Memorable night outdoors with Scottish rockers

10:30AM, Monday 22 August 2022

Memorable night outdoors with Scottish rockers

YOU can say what you want but there can be few music events with surroundings as spectacular as the performers.

Stonor Park, which hosted Texas — surely one of Scotland’s finest bands — was that place.

With the familiar opening steel guitar riff of their first single, I Don’t Want A Lover, the band’s hits tour began and the audience was partying like it was 1989.

It is often said that bands are only as good as the person fronting them. For this show, vocalist Sharleen Spiteri set out the ground rules early.

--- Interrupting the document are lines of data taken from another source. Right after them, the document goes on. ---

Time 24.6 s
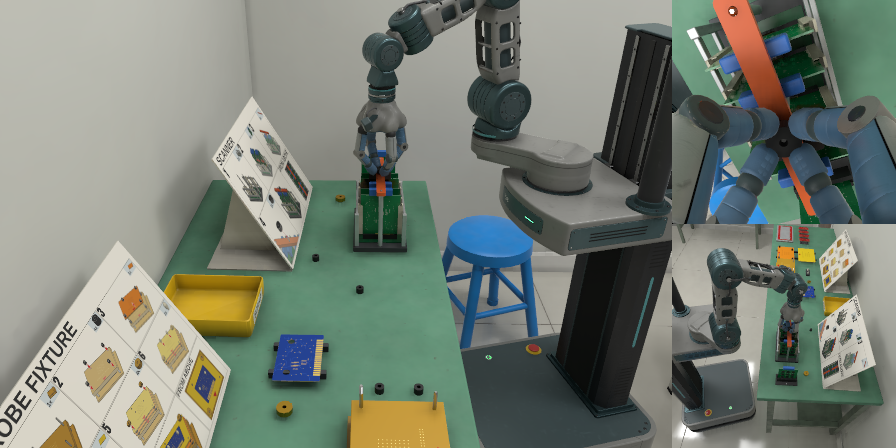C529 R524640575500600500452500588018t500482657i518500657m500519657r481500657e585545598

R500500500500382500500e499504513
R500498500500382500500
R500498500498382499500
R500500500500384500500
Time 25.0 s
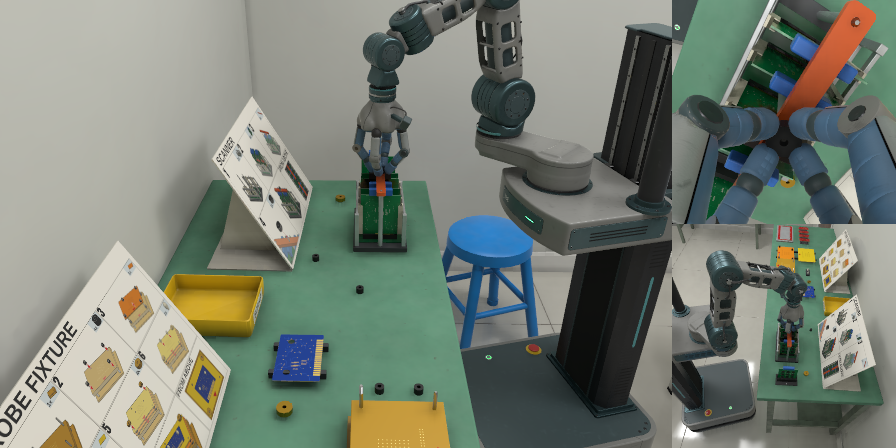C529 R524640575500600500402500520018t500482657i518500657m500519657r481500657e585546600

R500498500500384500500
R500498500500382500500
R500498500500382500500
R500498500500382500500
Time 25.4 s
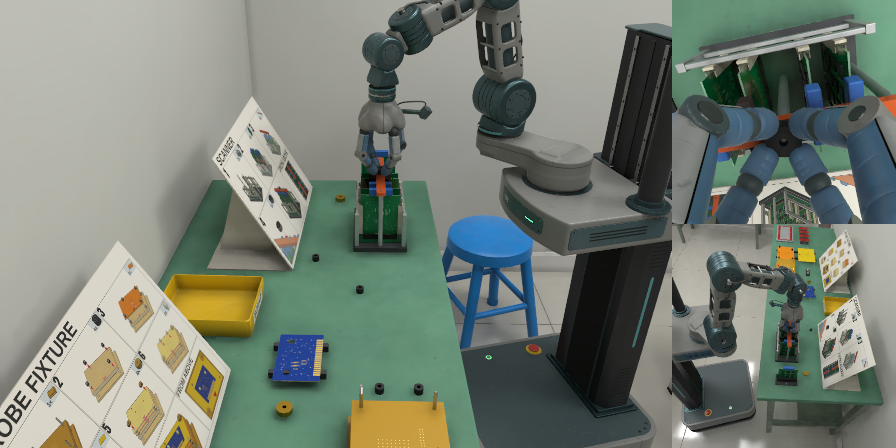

With the command of someone with decades of experience in getting the most from a crowd, the diminutive figure screamed: “Let’s party!” and the fans duly obliged.

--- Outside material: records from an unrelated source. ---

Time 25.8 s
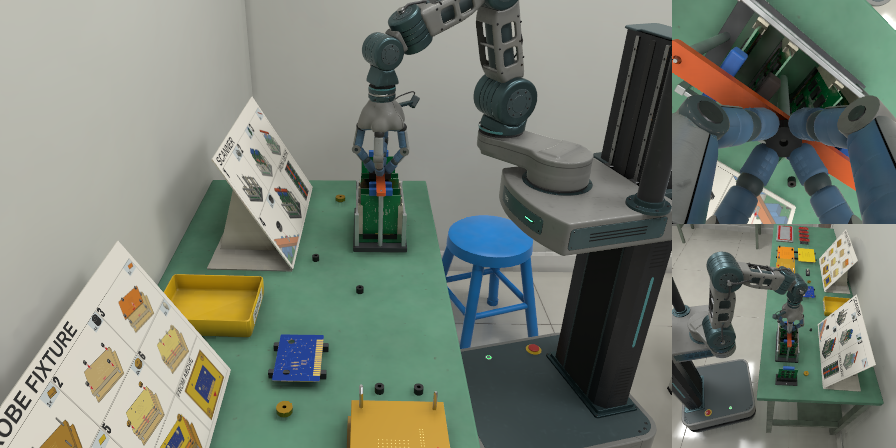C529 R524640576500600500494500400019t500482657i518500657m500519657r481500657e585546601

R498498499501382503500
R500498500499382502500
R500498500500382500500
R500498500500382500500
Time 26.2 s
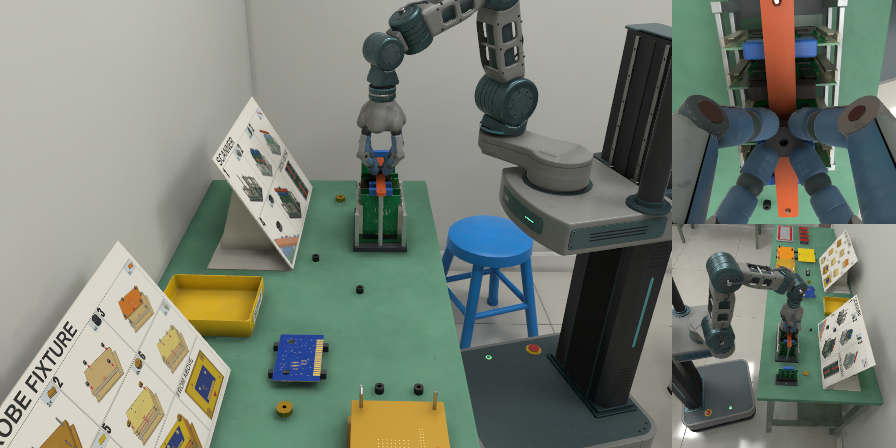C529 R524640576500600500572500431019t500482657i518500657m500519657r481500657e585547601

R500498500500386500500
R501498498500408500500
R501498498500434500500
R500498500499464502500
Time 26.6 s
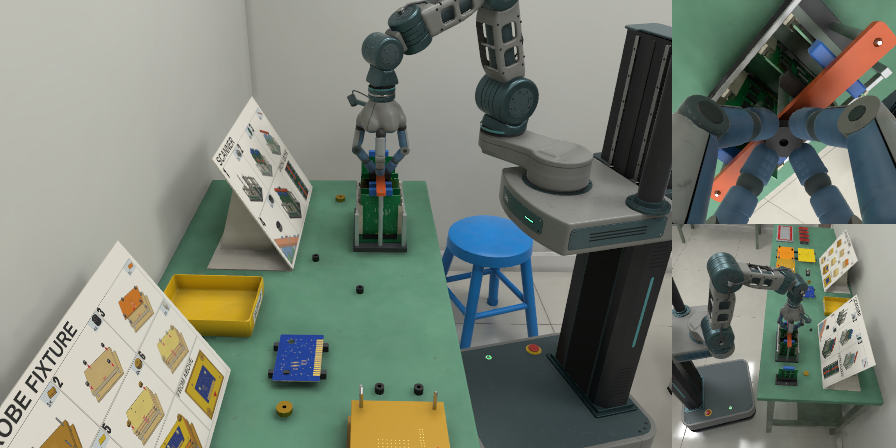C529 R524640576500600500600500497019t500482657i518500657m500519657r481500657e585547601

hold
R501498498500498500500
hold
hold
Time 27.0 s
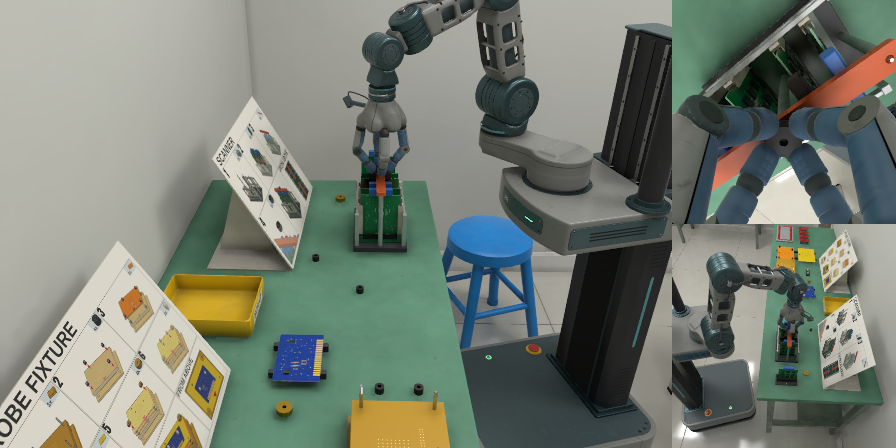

Hits followed — Halo, Once in a Lifetime, When We Are Together — as the crowd sang and danced, directed by Spiteri with a skill honed at thousands of live performances but making us believe we were her first and best audience.

The show was a mixture of music and memories from the preceding three decades, including one Texas would probably rather forget.

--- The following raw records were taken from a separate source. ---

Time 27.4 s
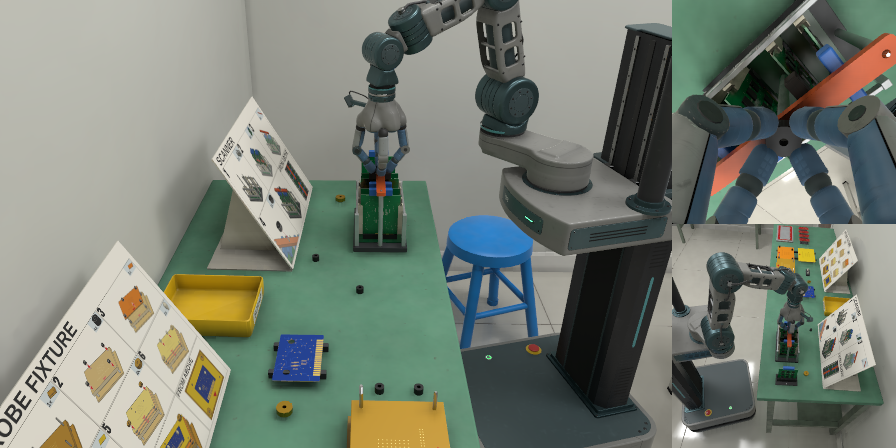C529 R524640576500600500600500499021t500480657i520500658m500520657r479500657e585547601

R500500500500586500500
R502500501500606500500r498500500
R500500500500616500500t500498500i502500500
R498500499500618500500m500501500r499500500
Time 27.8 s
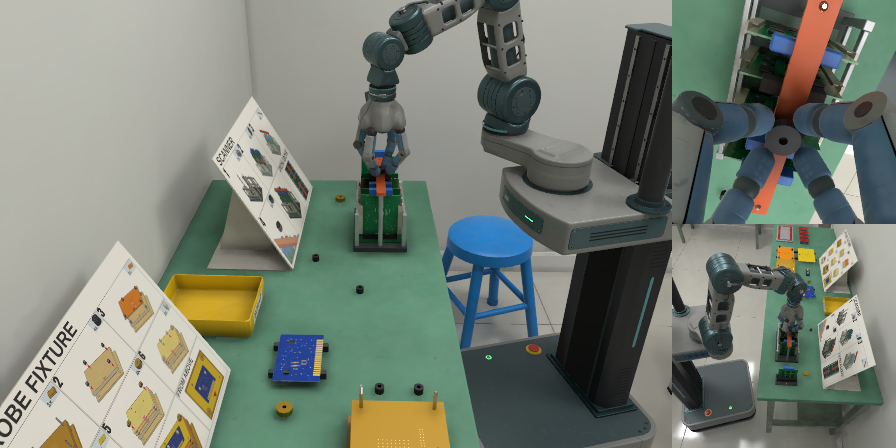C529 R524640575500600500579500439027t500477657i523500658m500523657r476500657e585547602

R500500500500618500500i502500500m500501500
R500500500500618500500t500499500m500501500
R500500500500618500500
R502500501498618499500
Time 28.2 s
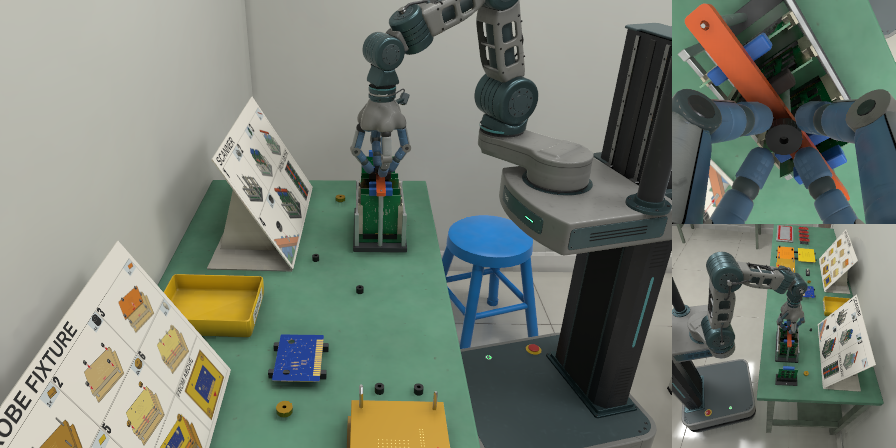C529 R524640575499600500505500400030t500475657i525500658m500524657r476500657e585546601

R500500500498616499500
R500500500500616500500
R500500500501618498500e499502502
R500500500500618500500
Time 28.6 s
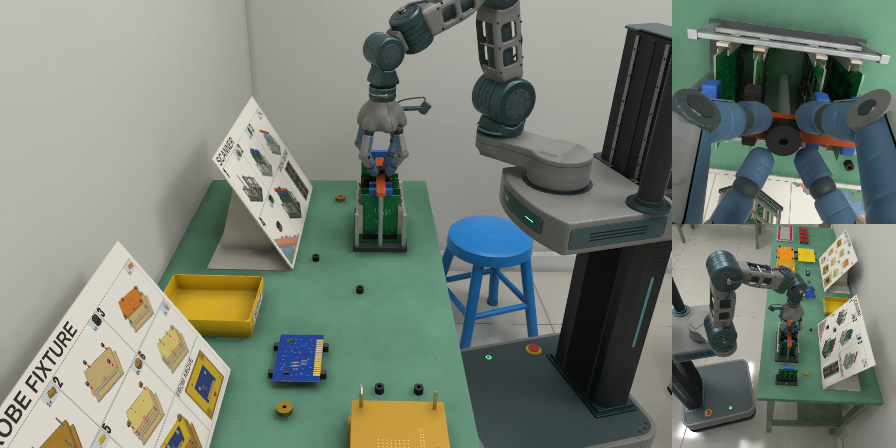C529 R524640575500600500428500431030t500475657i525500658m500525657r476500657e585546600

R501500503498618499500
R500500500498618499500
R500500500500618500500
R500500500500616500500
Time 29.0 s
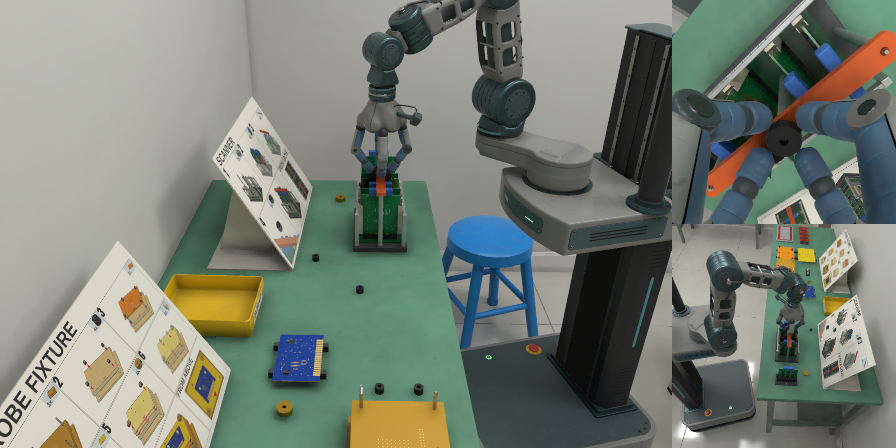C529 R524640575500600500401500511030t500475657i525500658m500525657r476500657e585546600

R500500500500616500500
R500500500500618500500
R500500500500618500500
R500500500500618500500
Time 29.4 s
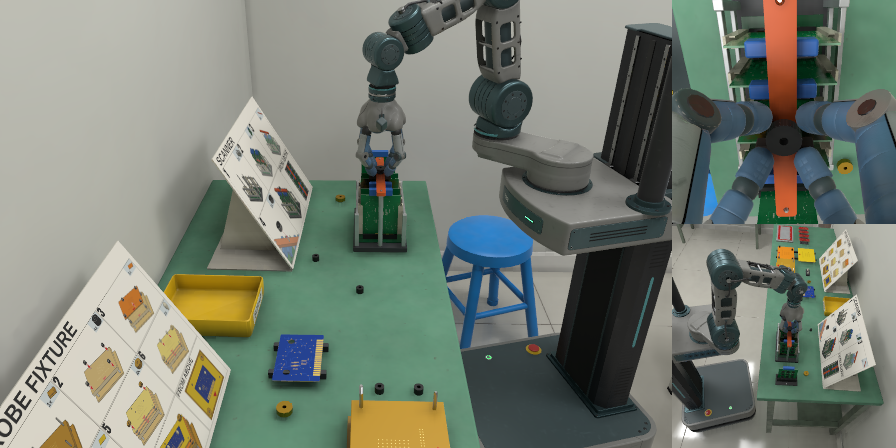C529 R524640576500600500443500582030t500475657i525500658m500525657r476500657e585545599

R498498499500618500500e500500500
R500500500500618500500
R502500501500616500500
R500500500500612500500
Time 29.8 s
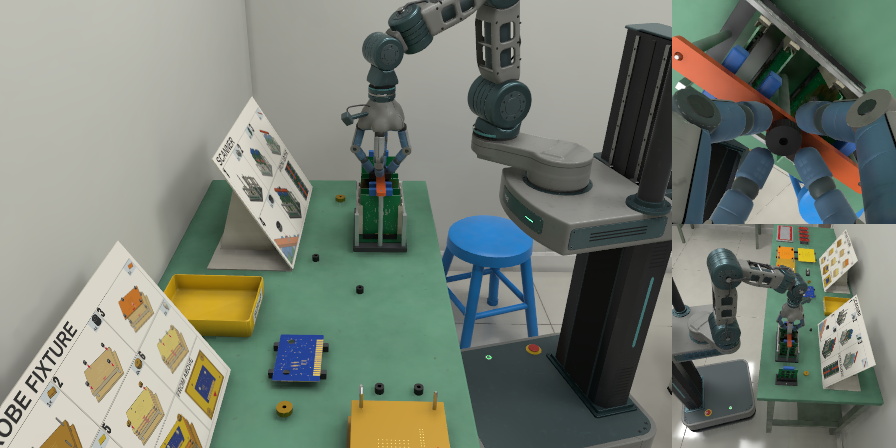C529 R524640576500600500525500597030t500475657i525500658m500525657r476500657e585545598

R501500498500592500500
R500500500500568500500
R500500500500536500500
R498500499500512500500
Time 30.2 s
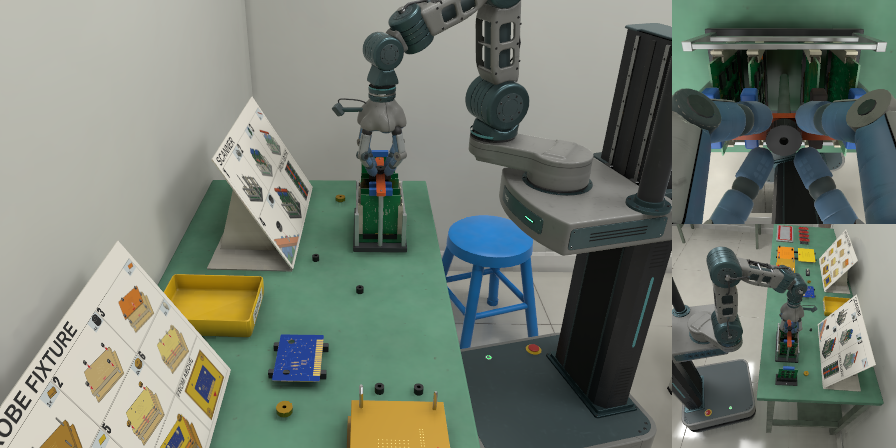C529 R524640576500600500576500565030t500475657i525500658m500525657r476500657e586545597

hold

Against the advice of the record label, the band insisted on following up their debut top 10 hit by releasing the song Thrill Has Gone. It peaked at No 60 in the charts.

The band thought their career was over and, as Spiteri sarcastically put it: “As a thank-you to everyone in the audience tonight who didn’t buy that single, you can hear it in full now.”

But this was no pension tour set. Spliced seamlessly with songs that were on vinyl the first time around were 2017’s Let’s Work It Out and Hi from 2021.

A pared-down version of In Demand, including some fine backing vocals from the crowd, slowed the pace for a moment to allow the band to take a well-deserved short break.

Then, with the mercury nudging summer 1976 levels, Texas obliged with Mr Haze complete with a sample from Donna Summer’s Love’s Unkind.

They then launched into another fan favourite, Inner Smile, before playing the song that could be said to have relaunched them in the UK, the Marvin Gaye sample-heavy Say What You Want.

The audience were given yet more instructions on how this last section of the show would work. Tongue firmly in cheek, Spiteri told the crowd this was the last song, wink.

“I say that, you plead for more and you get just that, band ego soothed. Simple.”

On cue, after a perfect rendition of the song, the band went silent and the crowd applauded for more.

It must be said it’s difficult to start a foot-stamp on a parched patch of open grassland but an attempt was made nonetheless to woo the band back to the stage, wink (remember the rules).

Texas duly returned to the stage. We’d done it and the band kept to their word.

Almost immediately they delivered another “absolute belter” of a tune in 1999’s Summer Son, a mash-up of Motown and pop that had everyone on their feet and those at the very front literally bouncing.

Before the last track of the night, Spiteri thanked the crowd for their support then joked that if they didn’t recognise the first line of the song, they could leave.

Ears pricked for fear of falling foul of Finnieston’s finest as
Elvis’s Suspicious Minds was turned up to 11 by a band at the peak of their craft.

And then it was over. What a show. We left, hoarse, with numbed dancing feet, smiles all around.

A night to remember — the night Texas came to town.